Le Canada a une histoire longue et compliquée en rapport avec les armes de destruction massive. Des soldats canadiens ont été attaqués avec des armes chimiques, et les ont aussi utilisées de manière offensive. (Voir Le Canada et la guerre des gaz.) Le Canada a mené des recherches pour mettre au point des armes chimiques, biologiques et nucléaires, mais aussi pour s’en défendre. Certaines armes chimiques ont été testées au Canada et sur des Canadiens, entraînant des conséquences à long terme. Le Canada a également joué un rôle important dans le développement des armes nucléaires. (Voir Le Canada et le Projet Manhattan.) Le pays a employé des armes nucléaires, dans un but principalement défensif, pendant la Guerre froide. Le Canada a signé des accords internationaux afin de limiter l’utilisation de ces armes. Aujourd’hui, le Canada ne possède plus d’armes de destruction massive. Cependant, le pays est membre de l’Organisation du traité de l’Atlantique Nord et de NORAD, des alliances qui utilisent des armes nucléaires et d’autres armes de destruction massive.
Définitions
Arme de destruction massive : Toute arme susceptible d’entraîner un nombre extrêmement élevé de victimes et/ou une destruction à grande échelle. Il s’agit typiquement d’armes chimiques, biologiques, radiologiques ou nucléaires. L’acronyme
CBRN est utilisé pour désigner ce type d’armes.
Arme chimique : Arme qui utilise un produit chimique toxique, le plus souvent diffusé sous forme de gaz, pour tuer ou blesser. Les armes chimiques ont été beaucoup utilisées durant la Première Guerre mondiale.

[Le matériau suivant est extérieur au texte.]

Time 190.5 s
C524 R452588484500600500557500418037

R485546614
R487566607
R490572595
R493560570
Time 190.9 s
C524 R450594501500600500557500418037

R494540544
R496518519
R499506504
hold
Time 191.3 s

Arme biologique : Arme qui utilise un agent infectieux comme un virus, une bactérie ou une toxine biologique pour tuer ou blesser. La diffusion délibérée d’une maladie comme arme de guerre serait un exemple de guerre biologique.
Arme radiologique : Arme conçue spécifiquement pour tuer en utilisant l’empoisonnement par les radiations. Ce type d’arme peut aussi entraîner une contamination radiologique dans de vastes zones.

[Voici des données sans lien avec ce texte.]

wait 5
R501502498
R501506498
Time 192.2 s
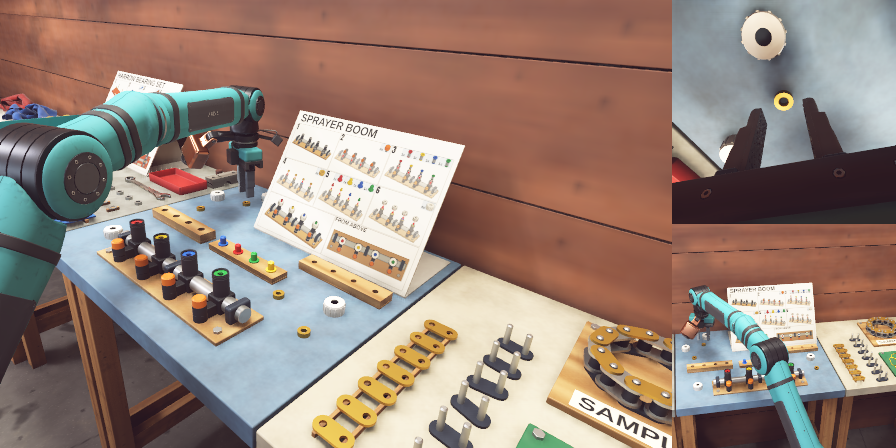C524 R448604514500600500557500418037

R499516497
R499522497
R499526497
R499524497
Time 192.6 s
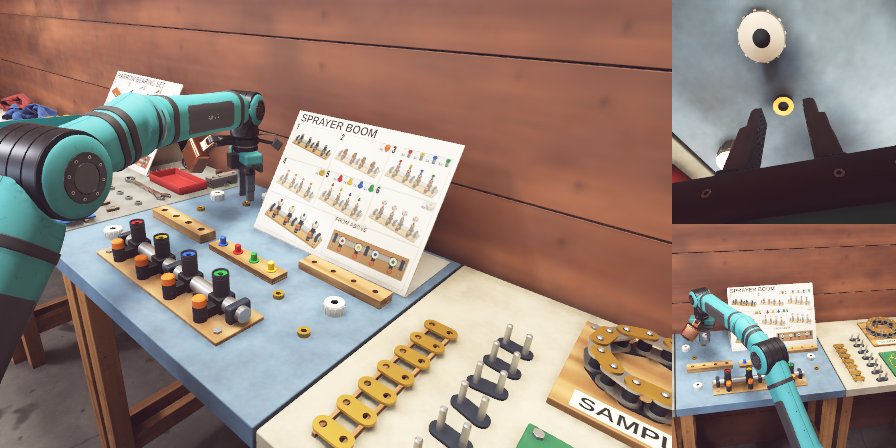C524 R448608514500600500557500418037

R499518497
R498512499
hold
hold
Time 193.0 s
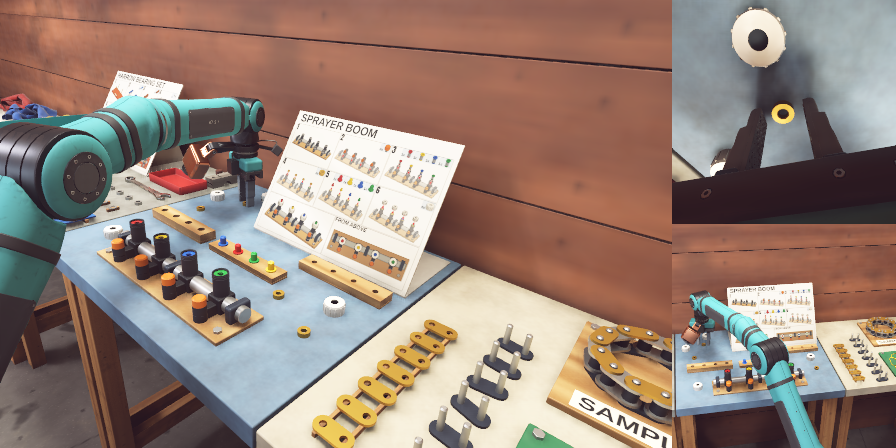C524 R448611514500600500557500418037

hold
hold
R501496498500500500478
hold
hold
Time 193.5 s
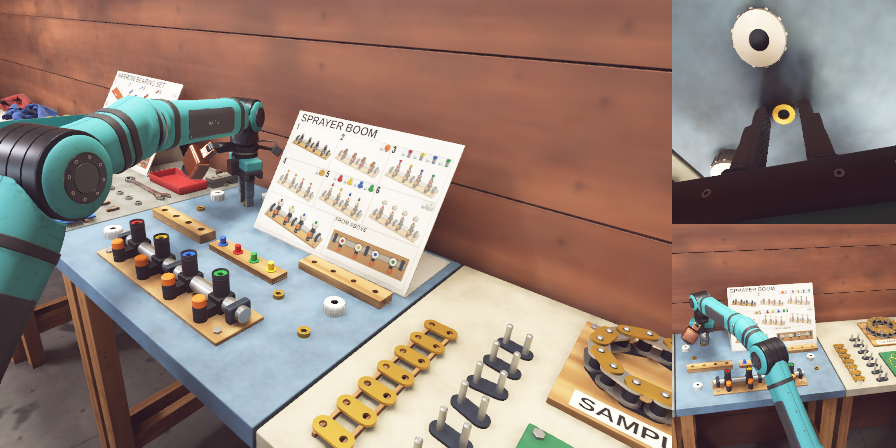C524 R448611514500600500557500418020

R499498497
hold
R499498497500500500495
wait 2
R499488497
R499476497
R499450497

Arme nucléaire : Arme qui provoque une explosion massive grâce à une réaction nucléaire (fission, fusion ou une combinaison des deux réactions). Les armes nucléaires créent de gigantesques boules de feu et de puissantes ondes de choc. Elles entraînent aussi une contamination radiologique, dont le résultat est habituellement un accroissement des taux de cancer et de mortalité.
Ère coloniale
Le général britannique Jeffery Amherst propose d’utiliser une forme d’arme biologique durant la rébellion de Pontiac en 1763. (Voir Obwandiyag.) Il suggère de faire parvenir des couvertures infectées par la variole aux guerriers autochtones qui assiègent Fort Pitt (aujourd’hui Pittsburgh). À l’époque, on sait que les Autochtones sont davantage sujets à être infectés et à mourir que les Européens. (Voir maladie.) En fait, un négociant du fort a la même idée que lui. Il donne aux émissaires autochtones des couvertures infectées venant de l’hôpital du fort.
Jeffery Amherst voudrait éliminer complètement les peuples autochtones. C’est ce que nous appellerions aujourd’hui un nettoyage ethnique ou un génocide. (Voir Génocide et peuples autochtones au Canada.) On ignore si son plan s’est réalisé, mais il est clair que cela était dans ses intentions. Jeffery Amherst a longtemps été considéré comme un héros au Canada pour sa campagne victorieuse de la conquête de Nouvelle-France. Aujourd’hui, son héritage est remis en question.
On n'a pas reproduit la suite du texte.